The only exception is to the entry of the discontinuance. Section 27, Chapter 333, General Laws, 1923, provides that the plaintiff in any civil action or proceeding at law or in equity may at any time before the trial or hearing is begun file in the office of the clerk of the court a written notice of discontinuance of such action or proceeding and if an answer has been filed a copy of such notice shall be given immediately to the defendant or his attorney of record; that said court, on its next motion day, "shall enter such discontinuance, as of course, and as of the day of filing such discontinuance, unless it shall appear that the rights of some other party thereto, or interested therein, will be impaired by such discontinuance." The intent of the statute is to stop needless litigation. The discontinuance is to be entered as of course, that is, as a matter of right. It is to take effect as of the time of filing the notice, not when the entry is ordered. The rights of an interested party which are not to be impaired by a discontinuance are, as a rule, such as exist at the time of filing. This rule however is not in all cases absolute and without exception. In divorce proceedings the State is interested to prevent any avoidable disruption of the marriage relation and of the family; the question of the custody of children, their education and maintenance is often an issue in such proceedings and, even if it is raised after the filing of notice of discontinuance, the court might properly in some circumstances refuse to enter a discontinuance. In the present cause no exceptional conditions exist. There are no children of the marriage and both parties are residents of Providence and subject to the jurisdiction of the Superior Court.
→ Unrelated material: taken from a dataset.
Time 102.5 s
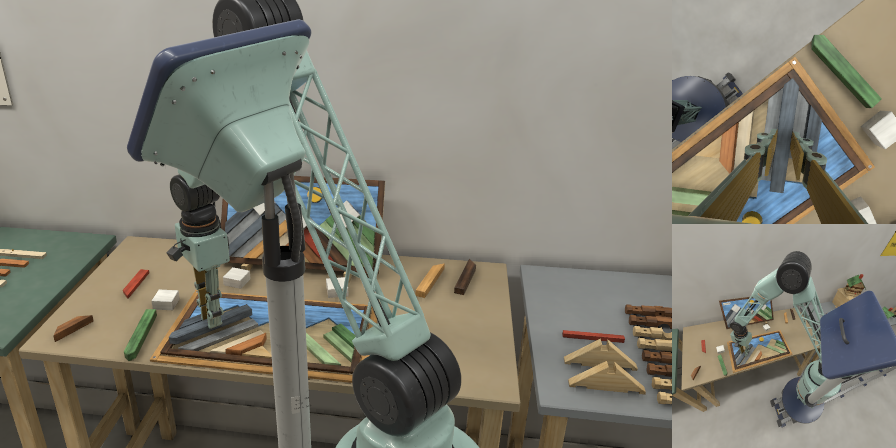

Until the separation of husband and wife is made absolute by the entry of a final decree of divorce a reconciliation is favored by the State. Thus in the recent case of McLaughlin v. McLaughlin, 44 R.I. 429, it was held to be erroneous to enter a final decree for divorce against the wish of a petitioner in whose favor a decision has been given.
The respondent contends that, as her motion in the nature of a cross-petition sets up facts not alleged in the original petition and prays for affirmative relief against the petitioner, the discontinuance of the original petition does not dispose of said motion, but it remains for disposition in the same manner as if it had been filed as an original petition. In support of her contention she cites Wetmore v. Fiske, 15 R.I. 354, in which there was a bill in equity and crossbill, both with a prayer for injunction.
General Laws, 1923, Chapter 339, Section 1, provides that in petitions for divorce the procedure shall follow the course of equity so far as the same is applicable. The equitable procedure thus indicated however is flexible. It is intended to be followed not strictly but only in so far as it is adapted to the individual nature of divorce proceedings.
We are of the opinion that the discontinuance in this cause operated also as a discontinuance of the cross-petition. No right of the respondent is impaired. If the parties are not reconciled the respondent can proceed, if she wishes to do so, by original petition. The exception is overruled.
The papers in the cause are ordered to be sent back to the Superior Court.